Microsoft Patches Critical M365 Copilot Vulnerability That Enabled Silent Data Theft

Microsoft has released a security patch for a critical vulnerability in its M365 Copilot service, a flaw the company internally tracked as EchoLeak. The bug allowed attackers to silently siphon data from users without triggering any alerts, raising concerns about the safety of AI-assisted workplace tools.

What EchoLeak Did

The vulnerability resided in how Copilot processes user queries and accesses backend data. By exploiting EchoLeak, an attacker could trick the AI assistant into returning sensitive information — emails, documents, chat logs — that should have been restricted. Because the exfiltration happened through normal Copilot responses, standard monitoring tools did not flag it as malicious activity.

Microsoft described the issue as a “critical” severity flaw. The company did not reveal whether any customer data was actually stolen before the patch was deployed, but security teams were urged to apply the update immediately.

Scope of the Patch

The fix was rolled out through Microsoft’s standard update channels for M365 Copilot. Organizations using the service do not need to take any manual action beyond ensuring their systems are current with the latest patches.

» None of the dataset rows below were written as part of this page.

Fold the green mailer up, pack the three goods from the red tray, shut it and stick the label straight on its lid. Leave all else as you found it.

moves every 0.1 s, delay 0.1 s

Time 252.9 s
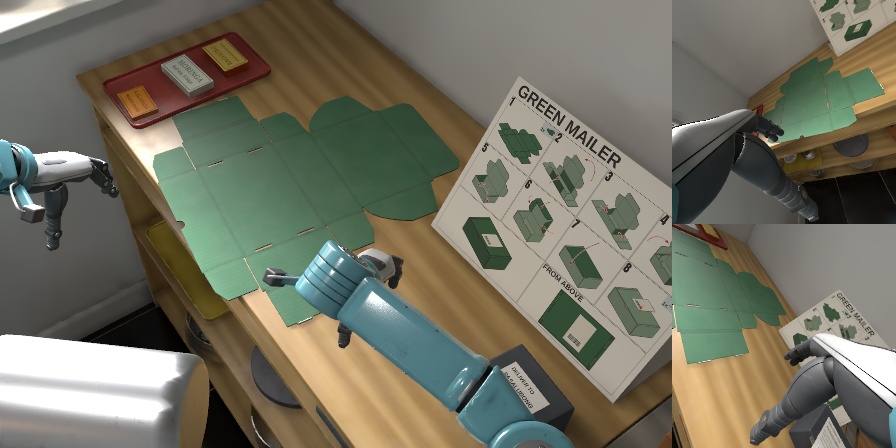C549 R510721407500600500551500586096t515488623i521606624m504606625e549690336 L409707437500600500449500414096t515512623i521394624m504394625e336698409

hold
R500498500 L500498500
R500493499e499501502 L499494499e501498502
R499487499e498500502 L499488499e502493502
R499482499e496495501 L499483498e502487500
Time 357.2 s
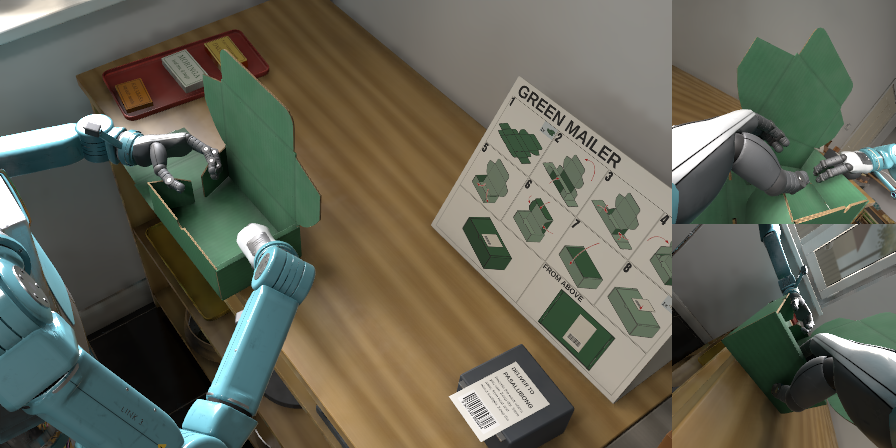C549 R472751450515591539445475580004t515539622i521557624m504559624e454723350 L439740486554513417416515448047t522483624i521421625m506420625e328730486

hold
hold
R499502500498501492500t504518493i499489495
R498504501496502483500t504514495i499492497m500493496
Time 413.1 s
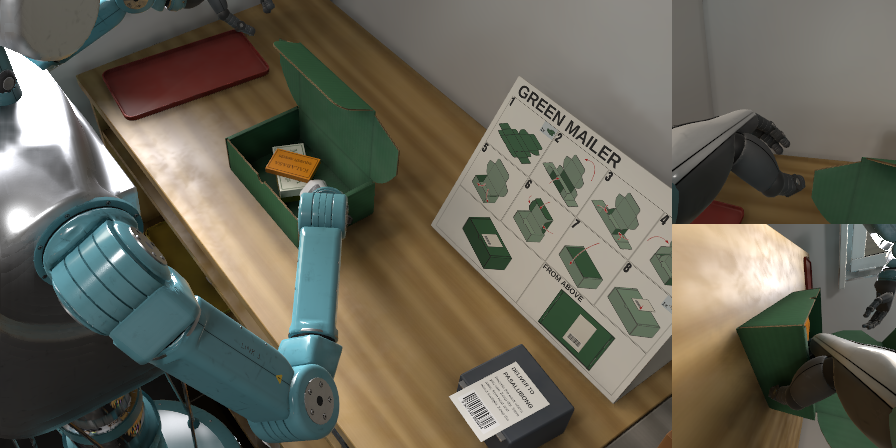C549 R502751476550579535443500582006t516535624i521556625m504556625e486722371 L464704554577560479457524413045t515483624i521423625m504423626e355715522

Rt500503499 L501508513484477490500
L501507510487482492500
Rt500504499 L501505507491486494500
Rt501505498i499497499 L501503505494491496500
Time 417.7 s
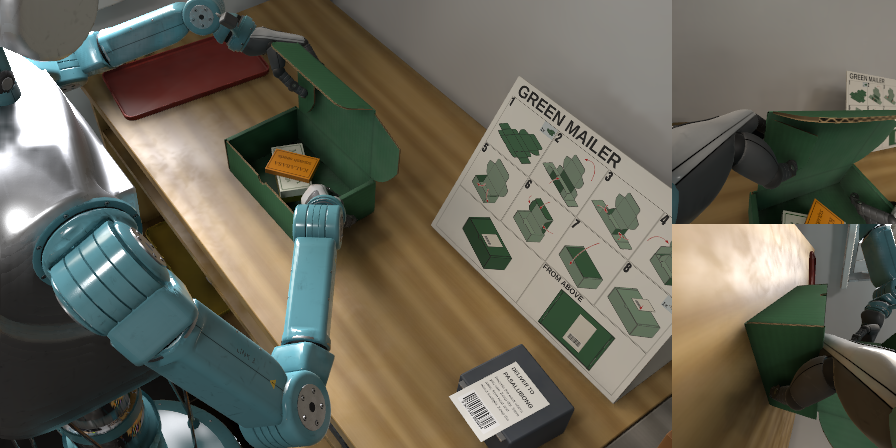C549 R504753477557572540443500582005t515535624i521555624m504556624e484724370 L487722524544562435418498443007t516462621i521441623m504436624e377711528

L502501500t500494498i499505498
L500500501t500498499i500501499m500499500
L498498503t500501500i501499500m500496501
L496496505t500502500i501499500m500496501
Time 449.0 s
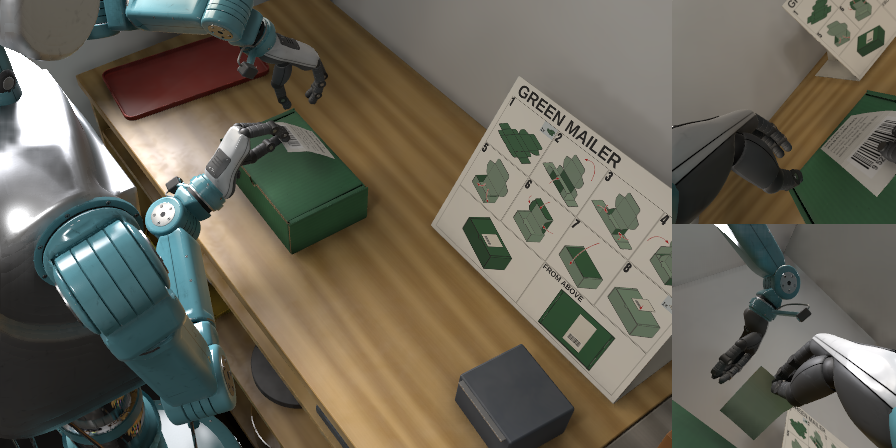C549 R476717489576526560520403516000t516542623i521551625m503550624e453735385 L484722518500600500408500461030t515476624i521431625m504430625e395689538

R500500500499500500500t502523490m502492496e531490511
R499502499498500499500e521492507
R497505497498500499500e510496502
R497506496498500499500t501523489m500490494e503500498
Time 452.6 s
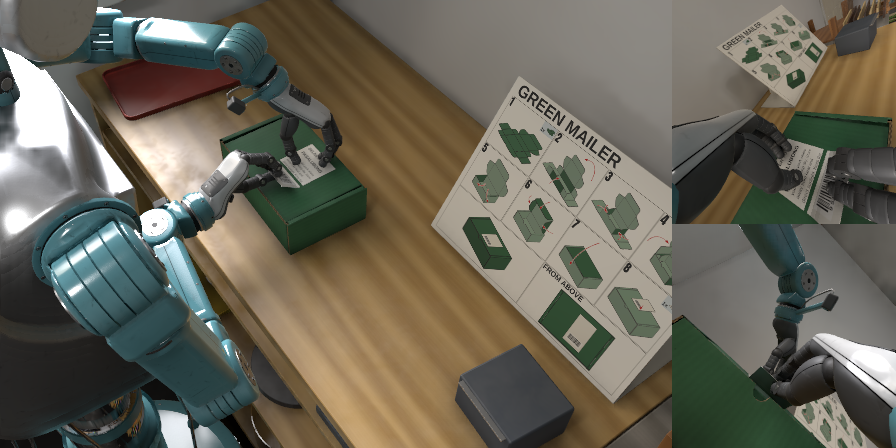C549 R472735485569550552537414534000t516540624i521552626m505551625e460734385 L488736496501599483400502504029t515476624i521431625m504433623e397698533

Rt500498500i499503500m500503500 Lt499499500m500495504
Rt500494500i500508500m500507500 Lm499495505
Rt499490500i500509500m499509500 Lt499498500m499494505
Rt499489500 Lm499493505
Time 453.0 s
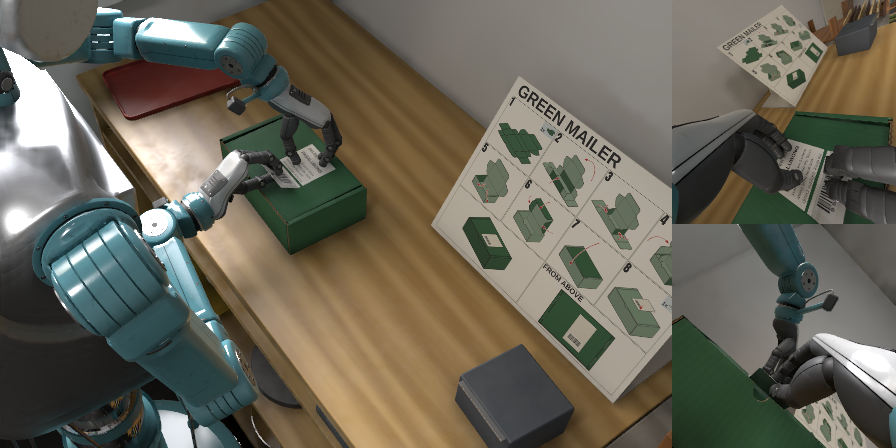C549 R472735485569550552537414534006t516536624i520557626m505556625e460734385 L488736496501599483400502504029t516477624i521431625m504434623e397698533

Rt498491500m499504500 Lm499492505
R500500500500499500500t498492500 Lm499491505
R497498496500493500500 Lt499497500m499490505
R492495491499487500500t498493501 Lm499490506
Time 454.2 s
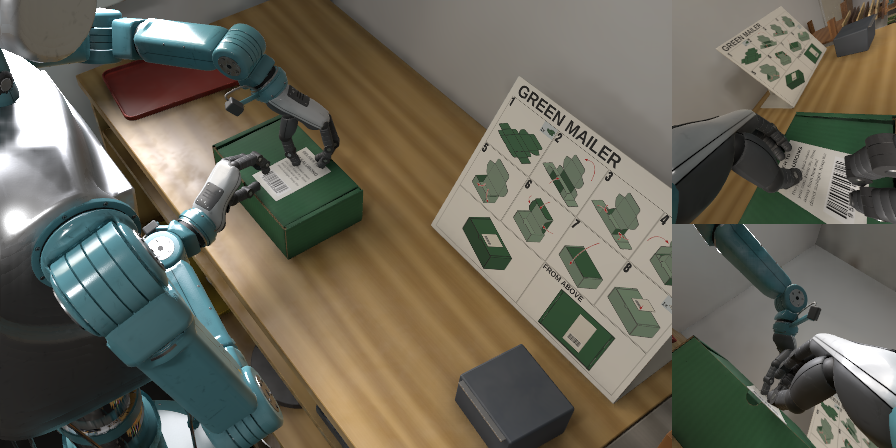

Microsoft also updated its threat detection rules so that similar attack patterns would be caught in the future.

EchoLeaf is the first publicly acknowledged vulnerability in Microsoft 365 Copilot since its broad launch. The product, which integrates generative AI into Office apps, has been a major focus for Microsoft as it competes with Google Workspace’s AI features and third-party tools like ChatGPT Enterprise.

The attack vector is particularly concerning for companies that rely on Copilot to handle internal data. Because the AI has broad access to corporate information — from meeting transcripts to financial spreadsheets — a flaw that allows that data to be extracted without noise puts intellectual property and compliance at risk.

Security researchers have long warned that AI assistants introduce new attack surfaces. EchoLeak demonstrates that even a trusted productivity tool can become a channel for data loss if its permissions are not tightly controlled. Microsoft advises administrators to review Copilot’s access policies and limit its reach to only the data sets each user truly needs.

What’s Next

Microsoft has not disclosed whether regulators or law enforcement were notified about EchoLeak. The company’s security response team is continuing to investigate potential related issues. For now, the patch is the only line of defense — and IT departments are being told to verify installation across all tenants by the end of the week.